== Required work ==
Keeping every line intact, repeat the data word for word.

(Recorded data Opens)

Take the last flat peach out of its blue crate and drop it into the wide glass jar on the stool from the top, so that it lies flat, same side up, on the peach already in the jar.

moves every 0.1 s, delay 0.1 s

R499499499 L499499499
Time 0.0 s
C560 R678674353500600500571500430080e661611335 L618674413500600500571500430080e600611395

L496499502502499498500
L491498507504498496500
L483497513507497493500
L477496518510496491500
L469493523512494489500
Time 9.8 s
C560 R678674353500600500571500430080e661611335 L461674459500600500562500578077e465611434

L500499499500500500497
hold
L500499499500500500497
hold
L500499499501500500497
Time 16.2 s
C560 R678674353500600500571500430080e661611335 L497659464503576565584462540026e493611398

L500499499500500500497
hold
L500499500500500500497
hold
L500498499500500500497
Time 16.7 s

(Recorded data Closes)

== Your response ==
Take the last flat peach out of its blue crate and drop it into the wide glass jar on the stool from the top, so that it lies flat, same side up, on the peach already in the jar.

moves every 0.1 s, delay 0.1 s

R499499499 L499499499
Time 0.0 s
C560 R678674353500600500571500430080e661611335 L618674413500600500571500430080e600611395

L496499502502499498500
L491498507504498496500
L483497513507497493500
L477496518510496491500
L469493523512494489500
Time 9.8 s
C560 R678674353500600500571500430080e661611335 L461674459500600500562500578077e465611434

L500499499500500500497
hold
L500499499500500500497
hold
L500499499501500500497
Time 16.2 s
C560 R678674353500600500571500430080e661611335 L497659464503576565584462540026e493611398

L500499499500500500497
hold
L500499500500500500497
hold
L500498499500500500497
Time 16.7 s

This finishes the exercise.